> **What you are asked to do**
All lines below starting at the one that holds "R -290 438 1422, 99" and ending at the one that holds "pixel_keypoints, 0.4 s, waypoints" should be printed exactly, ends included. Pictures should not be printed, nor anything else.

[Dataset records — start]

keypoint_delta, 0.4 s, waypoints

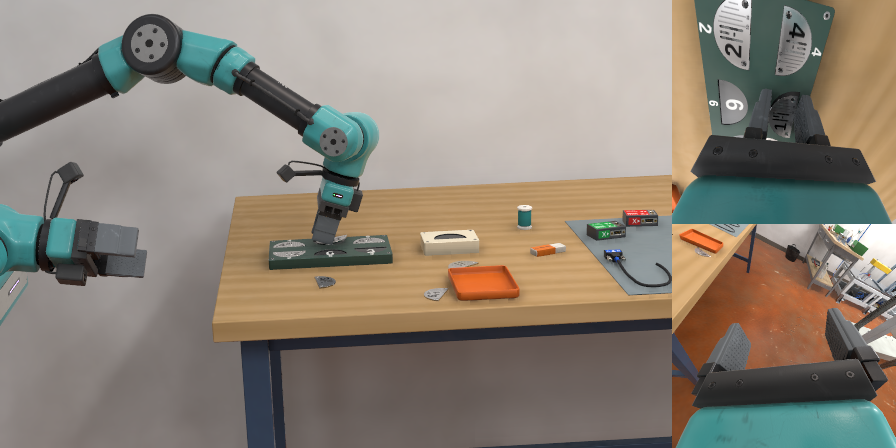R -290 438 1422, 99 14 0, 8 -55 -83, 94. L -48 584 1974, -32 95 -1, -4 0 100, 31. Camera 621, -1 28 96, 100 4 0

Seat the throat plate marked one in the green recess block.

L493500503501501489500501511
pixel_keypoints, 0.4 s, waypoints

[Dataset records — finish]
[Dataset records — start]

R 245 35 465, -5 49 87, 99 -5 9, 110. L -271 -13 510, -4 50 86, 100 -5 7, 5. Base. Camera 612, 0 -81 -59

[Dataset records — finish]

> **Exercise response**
R -290 438 1422, 99 14 0, 8 -55 -83, 94. L -48 584 1974, -32 95 -1, -4 0 100, 31. Camera 621, -1 28 96, 100 4 0

Seat the throat plate marked one in the green recess block.

L493500503501501489500501511
pixel_keypoints, 0.4 s, waypoints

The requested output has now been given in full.